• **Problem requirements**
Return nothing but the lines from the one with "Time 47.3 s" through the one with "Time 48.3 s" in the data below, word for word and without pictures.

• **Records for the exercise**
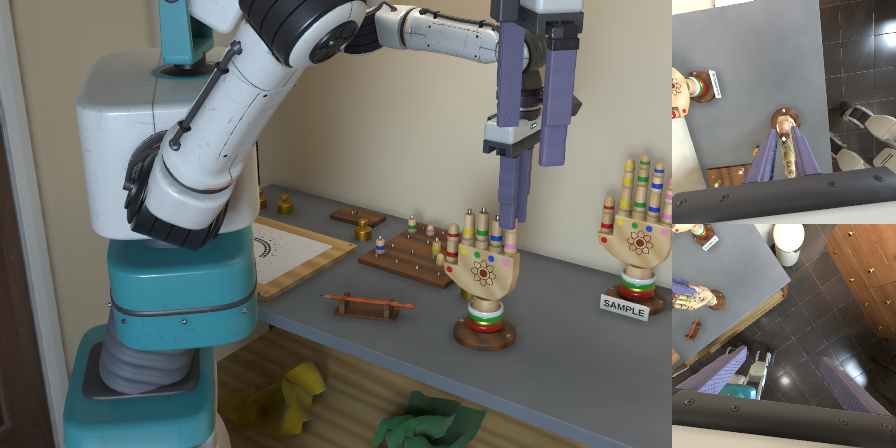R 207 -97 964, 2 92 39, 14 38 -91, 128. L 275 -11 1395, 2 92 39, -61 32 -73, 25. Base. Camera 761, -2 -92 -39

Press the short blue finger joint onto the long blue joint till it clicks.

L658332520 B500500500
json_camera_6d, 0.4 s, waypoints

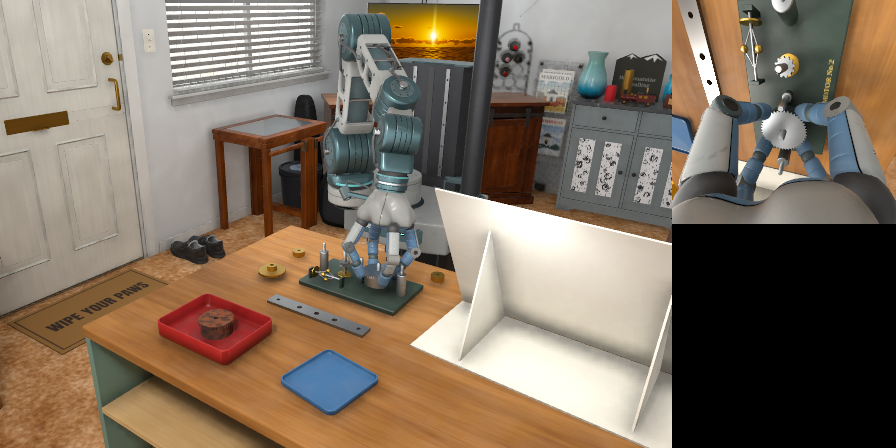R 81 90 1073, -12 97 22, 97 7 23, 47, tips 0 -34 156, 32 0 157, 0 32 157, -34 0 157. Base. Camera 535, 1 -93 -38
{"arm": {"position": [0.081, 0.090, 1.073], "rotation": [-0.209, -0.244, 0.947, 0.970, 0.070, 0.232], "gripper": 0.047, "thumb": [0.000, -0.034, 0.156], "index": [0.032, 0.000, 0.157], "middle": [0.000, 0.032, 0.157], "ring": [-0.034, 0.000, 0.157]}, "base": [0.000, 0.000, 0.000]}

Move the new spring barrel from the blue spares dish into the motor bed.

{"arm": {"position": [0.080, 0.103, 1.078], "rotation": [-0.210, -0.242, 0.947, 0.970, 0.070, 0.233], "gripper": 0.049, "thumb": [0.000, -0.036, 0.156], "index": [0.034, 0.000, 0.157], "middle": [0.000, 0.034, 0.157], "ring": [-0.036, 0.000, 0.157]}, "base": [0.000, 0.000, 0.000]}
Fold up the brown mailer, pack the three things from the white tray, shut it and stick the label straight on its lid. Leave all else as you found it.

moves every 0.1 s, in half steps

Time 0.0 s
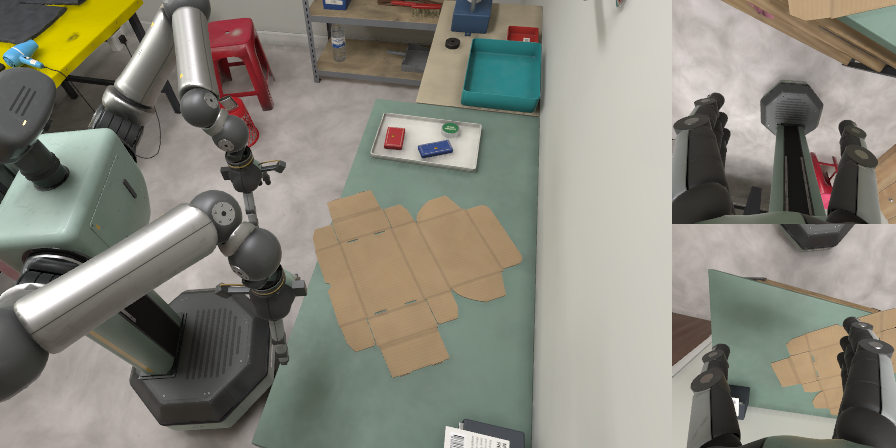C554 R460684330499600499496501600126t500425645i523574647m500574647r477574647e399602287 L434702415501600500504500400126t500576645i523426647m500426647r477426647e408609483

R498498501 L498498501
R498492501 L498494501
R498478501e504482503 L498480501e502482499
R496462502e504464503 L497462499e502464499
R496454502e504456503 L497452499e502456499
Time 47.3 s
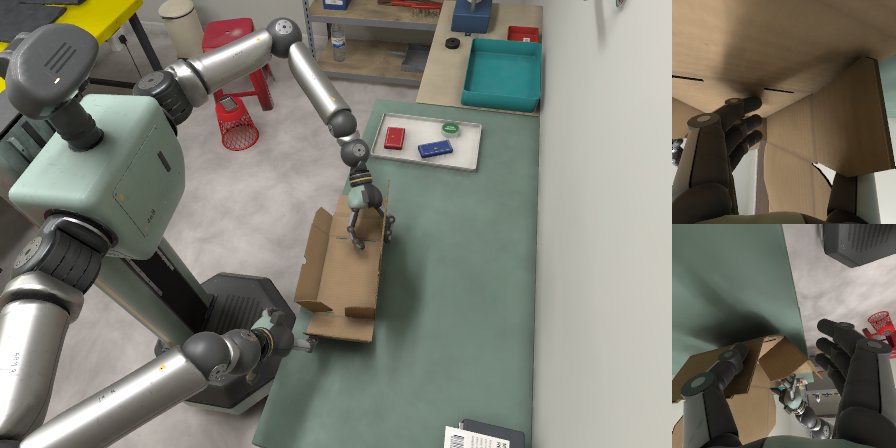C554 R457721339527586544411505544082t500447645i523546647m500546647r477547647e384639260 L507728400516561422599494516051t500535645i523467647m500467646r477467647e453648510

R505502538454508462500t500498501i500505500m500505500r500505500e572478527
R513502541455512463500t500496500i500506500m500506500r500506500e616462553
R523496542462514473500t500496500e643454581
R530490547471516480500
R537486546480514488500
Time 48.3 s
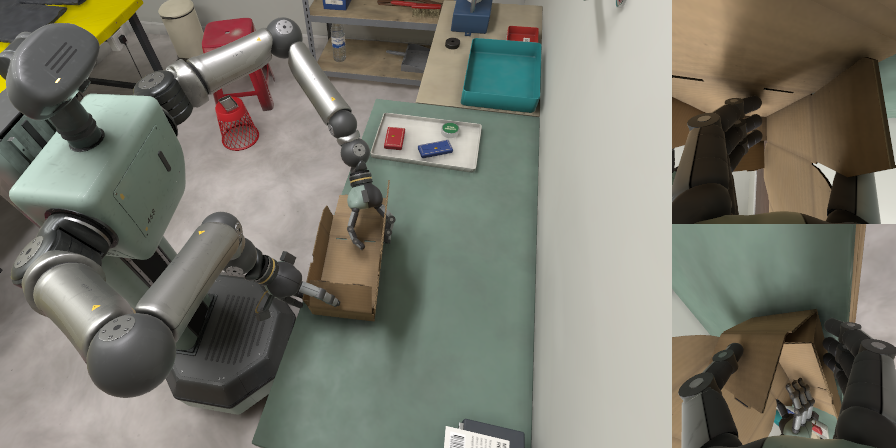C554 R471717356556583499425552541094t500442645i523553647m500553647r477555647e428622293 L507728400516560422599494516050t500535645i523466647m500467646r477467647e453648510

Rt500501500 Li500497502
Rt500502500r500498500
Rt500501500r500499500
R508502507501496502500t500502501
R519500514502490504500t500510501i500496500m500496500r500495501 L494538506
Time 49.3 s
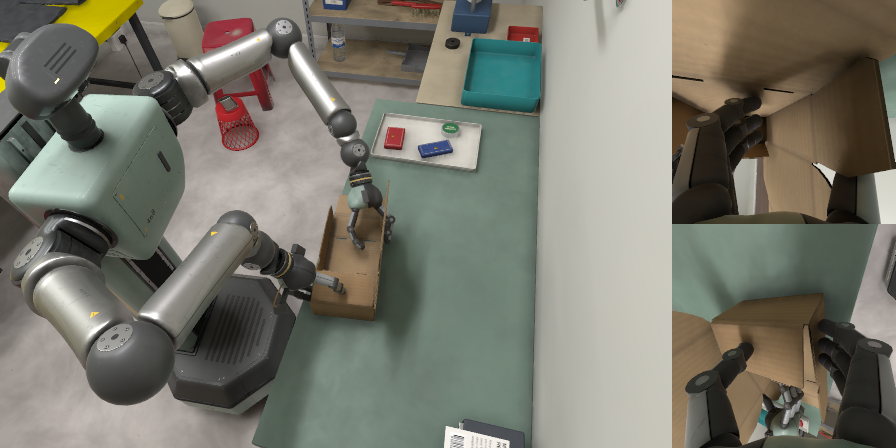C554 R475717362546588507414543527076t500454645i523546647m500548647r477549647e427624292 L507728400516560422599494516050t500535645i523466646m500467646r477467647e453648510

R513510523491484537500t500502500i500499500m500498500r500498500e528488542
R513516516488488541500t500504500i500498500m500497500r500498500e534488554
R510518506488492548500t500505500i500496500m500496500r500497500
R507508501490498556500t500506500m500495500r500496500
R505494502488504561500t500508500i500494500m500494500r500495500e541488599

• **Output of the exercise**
Time 47.3 s
C554 R457721339527586544411505544082t500447645i523546647m500546647r477547647e384639260 L507728400516561422599494516051t500535645i523467647m500467646r477467647e453648510

R505502538454508462500t500498501i500505500m500505500r500505500e572478527
R513502541455512463500t500496500i500506500m500506500r500506500e616462553
R523496542462514473500t500496500e643454581
R530490547471516480500
R537486546480514488500
Time 48.3 s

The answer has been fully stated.